Reinvention Key To Reopening The Economy

watch for us to reopen sign

In good times we talk about the hockey stick shape, to symbolize up-and-to-the-right growth. In 2020 the metaphor being tossed about involves the letter “V.” The shape of it says everything about what optimism there is out there on how economies behave post-pandemic.

The “V” simile illustrates an economy plunging deep into the valley of commercial paralysis throughout Q1, followed by what some predict being a nearly identical bounce back to pre-coronavirus prosperity once the crisis is declared over, a vaccine is found, or perhaps both.

Whether the road to reopening graphs out like a hockey stick, the letter V, or something else remains to be seen. PYMNTS began asking the public what recovery looks like and what it requires in early March. In our latest feature, Why Reopening The US Economy Should Be About Reinventing It, CEO Karen Webster lays out the factors needed to ignite a recovery.

“Businesses must be convinced that demand will be sufficient enough to rehire their workforce and cover their costs before they run out of cash. The workforce must be convinced that it’s safe to return to work — from both a job security and public health standpoint,” Webster said.

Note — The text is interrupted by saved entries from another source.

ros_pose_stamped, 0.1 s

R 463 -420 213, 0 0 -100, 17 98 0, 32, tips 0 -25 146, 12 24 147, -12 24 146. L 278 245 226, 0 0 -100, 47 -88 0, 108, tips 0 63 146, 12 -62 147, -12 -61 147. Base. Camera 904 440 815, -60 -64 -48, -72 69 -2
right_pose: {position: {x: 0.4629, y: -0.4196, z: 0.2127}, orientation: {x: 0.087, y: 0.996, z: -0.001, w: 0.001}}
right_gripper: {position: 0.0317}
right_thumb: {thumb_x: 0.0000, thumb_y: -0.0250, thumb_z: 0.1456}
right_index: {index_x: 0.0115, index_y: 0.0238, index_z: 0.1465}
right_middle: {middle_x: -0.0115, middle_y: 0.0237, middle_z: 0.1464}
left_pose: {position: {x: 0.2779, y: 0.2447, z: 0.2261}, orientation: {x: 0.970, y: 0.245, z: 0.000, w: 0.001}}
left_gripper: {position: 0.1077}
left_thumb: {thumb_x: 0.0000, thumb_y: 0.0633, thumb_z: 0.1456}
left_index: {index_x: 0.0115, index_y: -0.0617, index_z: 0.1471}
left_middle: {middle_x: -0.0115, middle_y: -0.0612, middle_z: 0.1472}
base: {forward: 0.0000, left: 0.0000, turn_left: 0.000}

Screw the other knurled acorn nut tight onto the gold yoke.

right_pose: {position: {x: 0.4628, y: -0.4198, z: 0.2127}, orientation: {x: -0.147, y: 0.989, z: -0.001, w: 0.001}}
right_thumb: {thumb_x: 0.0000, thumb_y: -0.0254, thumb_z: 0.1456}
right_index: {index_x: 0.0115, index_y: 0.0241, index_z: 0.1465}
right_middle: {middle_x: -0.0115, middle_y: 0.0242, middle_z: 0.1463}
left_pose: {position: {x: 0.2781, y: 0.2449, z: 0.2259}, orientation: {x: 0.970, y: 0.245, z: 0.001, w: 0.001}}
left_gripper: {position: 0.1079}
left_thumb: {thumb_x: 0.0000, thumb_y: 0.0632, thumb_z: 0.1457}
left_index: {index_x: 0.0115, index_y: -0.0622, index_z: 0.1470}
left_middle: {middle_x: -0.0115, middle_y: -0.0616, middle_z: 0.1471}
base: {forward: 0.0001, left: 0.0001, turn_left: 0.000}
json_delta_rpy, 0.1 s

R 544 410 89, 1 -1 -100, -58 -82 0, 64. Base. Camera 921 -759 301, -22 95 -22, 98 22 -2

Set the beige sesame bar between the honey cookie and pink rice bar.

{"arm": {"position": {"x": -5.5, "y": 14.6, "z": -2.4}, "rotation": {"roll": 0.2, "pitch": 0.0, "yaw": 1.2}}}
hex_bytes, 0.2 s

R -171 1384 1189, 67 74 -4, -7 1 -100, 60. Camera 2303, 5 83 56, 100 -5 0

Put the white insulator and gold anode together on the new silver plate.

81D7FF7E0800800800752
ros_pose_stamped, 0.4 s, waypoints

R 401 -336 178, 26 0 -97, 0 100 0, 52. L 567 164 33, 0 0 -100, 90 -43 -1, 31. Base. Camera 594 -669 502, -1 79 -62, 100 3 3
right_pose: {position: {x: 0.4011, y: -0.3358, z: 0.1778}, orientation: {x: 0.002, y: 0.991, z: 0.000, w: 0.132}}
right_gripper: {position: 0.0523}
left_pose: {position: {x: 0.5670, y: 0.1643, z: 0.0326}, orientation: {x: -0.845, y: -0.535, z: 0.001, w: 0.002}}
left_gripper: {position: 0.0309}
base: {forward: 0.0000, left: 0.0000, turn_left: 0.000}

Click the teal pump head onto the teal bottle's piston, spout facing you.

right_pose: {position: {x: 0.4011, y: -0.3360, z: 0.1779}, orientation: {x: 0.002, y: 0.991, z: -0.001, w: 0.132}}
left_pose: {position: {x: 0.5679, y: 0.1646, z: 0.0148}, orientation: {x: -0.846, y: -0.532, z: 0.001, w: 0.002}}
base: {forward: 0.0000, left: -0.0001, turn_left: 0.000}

“And the consumer — who today is eight times more afraid of dying from COVID than losing their jobs or their nest eggs as a result of it — must be rock-solid convinced,” Webster added, “that the rewards of resuming their physical activities are greater than (a) the frictions imposed when the economy partially reopens (b) their perceived individual health risks when reentering and (c) the rewards of continuing to do many of their day-to-day activities in a largely digital world that has worked pretty well for them so far.”

Polling our census-balanced national sample every 10 days, one pattern that continues to stand out is the shift to digital, be it grocery shopping, mobile order-ahead and order-to-eat for restaurant specialties, or general merchandise. Overall spend has fallen since the early weeks of panic buying but the digital trend is undeniable, with permanent effects already taking root.

“We will see forward-looking businesses seize the potential of hyper-personalizing the hyper-local experiences offered by businesses that largely operate in the physical world,” Webster said. “We will see platforms democratize logistics, artificial intelligence (AI) and payments choice so that those businesses can flex, as consumers shift from physical venues that require them to interact with lots of consumers they don’t know to the experiences they can now have at home with their family and friends — and to do so at scale.”

In coming months, much will depend on the ability of businesses and consumers to engrain new behaviors, particularly in how we experience shopping, dining and group entertainment.

As Webster notes, “Understanding the frictions consumers will require at reopening, and how willing they’ll be to tolerate them — and for how long — given how essential they deem the nature of the activity. And, more importantly, which frictions they won’t tolerate, because they’ve found suitable digital substitutes over the last seven weeks that work just fine.”